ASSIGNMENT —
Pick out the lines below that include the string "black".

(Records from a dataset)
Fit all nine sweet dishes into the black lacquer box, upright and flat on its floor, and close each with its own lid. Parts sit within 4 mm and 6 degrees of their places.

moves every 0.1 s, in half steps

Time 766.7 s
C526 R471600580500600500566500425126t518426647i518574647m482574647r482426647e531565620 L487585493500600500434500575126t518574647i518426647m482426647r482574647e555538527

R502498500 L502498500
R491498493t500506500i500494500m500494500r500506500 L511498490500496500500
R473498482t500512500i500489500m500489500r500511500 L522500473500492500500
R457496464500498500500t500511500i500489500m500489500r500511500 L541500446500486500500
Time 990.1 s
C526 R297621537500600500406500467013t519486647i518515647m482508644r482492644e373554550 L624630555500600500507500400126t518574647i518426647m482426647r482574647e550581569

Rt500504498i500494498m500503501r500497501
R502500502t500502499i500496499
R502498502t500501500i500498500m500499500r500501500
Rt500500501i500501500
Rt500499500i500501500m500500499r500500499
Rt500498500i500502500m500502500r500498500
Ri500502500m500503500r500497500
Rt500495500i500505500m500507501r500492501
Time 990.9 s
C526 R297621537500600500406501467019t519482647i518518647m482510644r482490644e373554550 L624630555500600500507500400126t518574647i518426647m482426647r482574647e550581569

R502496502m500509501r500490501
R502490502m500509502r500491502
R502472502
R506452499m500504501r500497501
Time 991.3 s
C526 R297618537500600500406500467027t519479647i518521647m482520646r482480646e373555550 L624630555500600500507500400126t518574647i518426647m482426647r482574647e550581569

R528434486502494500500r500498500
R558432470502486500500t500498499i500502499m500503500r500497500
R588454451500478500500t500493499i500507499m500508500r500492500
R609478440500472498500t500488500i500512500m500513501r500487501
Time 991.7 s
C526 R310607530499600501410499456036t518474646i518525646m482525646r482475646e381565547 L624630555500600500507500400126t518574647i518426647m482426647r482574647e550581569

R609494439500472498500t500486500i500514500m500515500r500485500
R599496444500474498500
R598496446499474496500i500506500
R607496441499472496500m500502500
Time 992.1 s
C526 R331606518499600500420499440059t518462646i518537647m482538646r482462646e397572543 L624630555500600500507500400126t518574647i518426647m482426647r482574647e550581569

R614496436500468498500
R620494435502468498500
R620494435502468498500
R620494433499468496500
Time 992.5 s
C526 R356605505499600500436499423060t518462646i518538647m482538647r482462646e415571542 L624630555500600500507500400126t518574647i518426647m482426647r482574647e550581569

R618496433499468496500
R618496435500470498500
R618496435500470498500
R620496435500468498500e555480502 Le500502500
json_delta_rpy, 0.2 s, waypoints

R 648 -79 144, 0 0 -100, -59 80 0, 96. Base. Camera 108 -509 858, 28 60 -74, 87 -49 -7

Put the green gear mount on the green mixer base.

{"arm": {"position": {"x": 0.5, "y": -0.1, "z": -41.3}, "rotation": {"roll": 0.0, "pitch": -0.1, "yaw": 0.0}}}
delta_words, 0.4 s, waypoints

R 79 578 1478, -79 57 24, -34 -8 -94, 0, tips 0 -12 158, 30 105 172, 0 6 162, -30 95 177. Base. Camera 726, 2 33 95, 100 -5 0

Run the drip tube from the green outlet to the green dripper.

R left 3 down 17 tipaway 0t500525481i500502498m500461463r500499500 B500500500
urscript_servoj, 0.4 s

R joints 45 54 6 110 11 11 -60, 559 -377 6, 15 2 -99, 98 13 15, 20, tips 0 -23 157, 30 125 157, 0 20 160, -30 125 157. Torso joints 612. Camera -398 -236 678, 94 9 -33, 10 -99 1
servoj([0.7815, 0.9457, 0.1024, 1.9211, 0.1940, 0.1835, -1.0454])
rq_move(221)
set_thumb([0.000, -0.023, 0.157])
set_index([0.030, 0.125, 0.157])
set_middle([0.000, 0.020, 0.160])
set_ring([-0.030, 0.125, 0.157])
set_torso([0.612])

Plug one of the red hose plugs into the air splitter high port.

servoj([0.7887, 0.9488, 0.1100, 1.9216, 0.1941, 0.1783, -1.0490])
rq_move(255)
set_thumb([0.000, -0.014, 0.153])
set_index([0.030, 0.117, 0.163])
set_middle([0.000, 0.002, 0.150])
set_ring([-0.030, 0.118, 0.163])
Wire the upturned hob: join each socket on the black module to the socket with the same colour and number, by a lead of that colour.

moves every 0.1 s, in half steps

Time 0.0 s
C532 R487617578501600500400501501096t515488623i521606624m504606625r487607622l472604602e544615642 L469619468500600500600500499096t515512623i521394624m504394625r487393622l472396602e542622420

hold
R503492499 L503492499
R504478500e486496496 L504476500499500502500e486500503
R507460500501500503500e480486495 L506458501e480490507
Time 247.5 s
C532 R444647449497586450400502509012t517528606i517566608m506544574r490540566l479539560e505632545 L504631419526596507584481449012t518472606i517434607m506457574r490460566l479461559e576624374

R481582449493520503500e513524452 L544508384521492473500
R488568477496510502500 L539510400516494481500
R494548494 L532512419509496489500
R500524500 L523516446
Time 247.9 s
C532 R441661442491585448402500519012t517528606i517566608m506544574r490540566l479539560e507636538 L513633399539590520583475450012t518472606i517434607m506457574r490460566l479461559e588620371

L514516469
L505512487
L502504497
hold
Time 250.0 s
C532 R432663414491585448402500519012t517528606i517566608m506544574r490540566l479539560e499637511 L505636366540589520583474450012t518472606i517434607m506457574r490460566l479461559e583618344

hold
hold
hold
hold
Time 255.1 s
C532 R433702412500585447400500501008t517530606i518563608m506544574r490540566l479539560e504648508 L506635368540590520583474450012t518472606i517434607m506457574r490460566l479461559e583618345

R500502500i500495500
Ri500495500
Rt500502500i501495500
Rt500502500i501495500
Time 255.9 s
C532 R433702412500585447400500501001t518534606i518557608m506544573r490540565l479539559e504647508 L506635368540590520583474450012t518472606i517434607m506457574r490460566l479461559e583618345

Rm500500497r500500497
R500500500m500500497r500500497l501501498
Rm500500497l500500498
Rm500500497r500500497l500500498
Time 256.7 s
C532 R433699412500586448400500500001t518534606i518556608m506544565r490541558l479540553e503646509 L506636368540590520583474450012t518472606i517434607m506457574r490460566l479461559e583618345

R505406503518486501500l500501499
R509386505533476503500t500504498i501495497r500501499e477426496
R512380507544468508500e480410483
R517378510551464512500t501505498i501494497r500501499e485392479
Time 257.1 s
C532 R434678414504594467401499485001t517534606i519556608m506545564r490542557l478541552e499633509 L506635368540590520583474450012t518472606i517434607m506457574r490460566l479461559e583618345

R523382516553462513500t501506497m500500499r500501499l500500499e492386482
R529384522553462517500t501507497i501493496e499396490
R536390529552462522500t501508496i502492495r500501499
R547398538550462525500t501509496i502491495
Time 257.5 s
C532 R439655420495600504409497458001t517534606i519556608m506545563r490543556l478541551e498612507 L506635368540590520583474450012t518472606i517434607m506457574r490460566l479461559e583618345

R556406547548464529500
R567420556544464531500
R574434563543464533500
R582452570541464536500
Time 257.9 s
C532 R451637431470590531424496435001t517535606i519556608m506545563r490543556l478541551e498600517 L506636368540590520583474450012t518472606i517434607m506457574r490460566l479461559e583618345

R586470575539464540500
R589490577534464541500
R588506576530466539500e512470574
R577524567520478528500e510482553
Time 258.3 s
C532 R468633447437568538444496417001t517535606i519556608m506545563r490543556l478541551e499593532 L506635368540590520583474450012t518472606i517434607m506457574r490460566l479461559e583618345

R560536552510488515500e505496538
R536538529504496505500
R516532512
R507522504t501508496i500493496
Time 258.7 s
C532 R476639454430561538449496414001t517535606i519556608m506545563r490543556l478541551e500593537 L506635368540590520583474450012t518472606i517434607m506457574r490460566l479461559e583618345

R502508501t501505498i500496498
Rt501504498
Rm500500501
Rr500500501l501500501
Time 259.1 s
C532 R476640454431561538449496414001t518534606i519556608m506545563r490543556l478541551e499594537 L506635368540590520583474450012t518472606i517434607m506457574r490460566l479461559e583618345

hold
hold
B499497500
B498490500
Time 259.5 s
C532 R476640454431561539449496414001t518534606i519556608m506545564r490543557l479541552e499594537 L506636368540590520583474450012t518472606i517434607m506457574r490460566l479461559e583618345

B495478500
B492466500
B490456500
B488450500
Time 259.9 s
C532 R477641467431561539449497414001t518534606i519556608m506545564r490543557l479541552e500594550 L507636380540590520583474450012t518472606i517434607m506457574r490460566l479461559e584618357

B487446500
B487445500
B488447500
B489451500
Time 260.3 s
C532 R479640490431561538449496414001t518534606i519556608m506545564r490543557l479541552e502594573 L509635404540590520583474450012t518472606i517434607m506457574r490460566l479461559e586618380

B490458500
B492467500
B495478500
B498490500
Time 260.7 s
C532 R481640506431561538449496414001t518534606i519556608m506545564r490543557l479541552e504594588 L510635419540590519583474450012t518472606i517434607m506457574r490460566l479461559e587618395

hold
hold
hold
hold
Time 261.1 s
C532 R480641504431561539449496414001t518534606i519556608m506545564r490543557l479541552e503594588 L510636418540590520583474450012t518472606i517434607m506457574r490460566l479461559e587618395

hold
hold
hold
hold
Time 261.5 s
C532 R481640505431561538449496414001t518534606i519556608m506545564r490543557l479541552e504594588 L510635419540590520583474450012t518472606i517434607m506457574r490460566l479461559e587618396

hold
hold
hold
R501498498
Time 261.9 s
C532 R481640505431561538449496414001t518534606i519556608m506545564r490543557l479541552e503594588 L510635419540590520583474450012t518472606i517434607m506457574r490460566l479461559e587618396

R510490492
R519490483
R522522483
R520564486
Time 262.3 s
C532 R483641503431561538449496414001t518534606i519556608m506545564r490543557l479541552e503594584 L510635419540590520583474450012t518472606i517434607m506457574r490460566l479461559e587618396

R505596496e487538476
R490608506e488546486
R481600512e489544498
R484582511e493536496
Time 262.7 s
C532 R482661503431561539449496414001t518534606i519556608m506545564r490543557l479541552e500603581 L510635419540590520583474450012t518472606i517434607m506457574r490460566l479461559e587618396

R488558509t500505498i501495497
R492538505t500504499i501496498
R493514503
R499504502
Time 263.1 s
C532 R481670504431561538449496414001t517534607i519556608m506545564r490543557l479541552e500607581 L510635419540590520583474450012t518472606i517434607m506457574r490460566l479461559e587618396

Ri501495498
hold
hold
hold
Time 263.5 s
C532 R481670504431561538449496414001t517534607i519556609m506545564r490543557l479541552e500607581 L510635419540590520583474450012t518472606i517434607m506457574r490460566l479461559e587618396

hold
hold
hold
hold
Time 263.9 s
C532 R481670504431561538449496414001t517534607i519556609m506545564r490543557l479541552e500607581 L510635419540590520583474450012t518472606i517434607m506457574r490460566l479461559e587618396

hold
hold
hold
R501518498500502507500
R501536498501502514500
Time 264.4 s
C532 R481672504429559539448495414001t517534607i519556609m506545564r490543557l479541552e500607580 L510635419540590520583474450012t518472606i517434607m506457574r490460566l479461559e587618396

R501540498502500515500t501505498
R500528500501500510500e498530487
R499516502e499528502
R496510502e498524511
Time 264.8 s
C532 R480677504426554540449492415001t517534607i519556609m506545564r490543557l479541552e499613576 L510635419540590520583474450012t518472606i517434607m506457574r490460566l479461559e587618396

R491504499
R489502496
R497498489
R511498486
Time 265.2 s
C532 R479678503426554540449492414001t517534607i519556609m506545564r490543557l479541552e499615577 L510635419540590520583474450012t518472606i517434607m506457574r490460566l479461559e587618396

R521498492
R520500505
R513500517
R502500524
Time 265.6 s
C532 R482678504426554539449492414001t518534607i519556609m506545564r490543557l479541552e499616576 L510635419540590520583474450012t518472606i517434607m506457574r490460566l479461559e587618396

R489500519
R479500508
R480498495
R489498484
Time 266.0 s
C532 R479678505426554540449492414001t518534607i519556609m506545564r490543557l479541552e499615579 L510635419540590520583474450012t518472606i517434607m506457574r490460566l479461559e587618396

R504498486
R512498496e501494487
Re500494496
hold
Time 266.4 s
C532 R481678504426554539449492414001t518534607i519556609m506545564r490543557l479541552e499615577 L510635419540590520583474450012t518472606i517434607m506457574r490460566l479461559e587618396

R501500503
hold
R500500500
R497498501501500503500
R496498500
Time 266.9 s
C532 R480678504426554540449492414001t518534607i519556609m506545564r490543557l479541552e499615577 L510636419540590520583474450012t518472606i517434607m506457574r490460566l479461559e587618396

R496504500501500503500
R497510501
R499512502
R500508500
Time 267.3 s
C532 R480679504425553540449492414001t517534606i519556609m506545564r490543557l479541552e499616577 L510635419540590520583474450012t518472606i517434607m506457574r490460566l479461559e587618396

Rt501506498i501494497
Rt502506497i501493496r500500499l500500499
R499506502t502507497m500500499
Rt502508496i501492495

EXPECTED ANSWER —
Fit all nine sweet dishes into the black lacquer box, upright and flat on its floor, and close each with its own lid. Parts sit within 4 mm and 6 degrees of their places.
Wire the upturned hob: join each socket on the black module to the socket with the same colour and number, by a lead of that colour.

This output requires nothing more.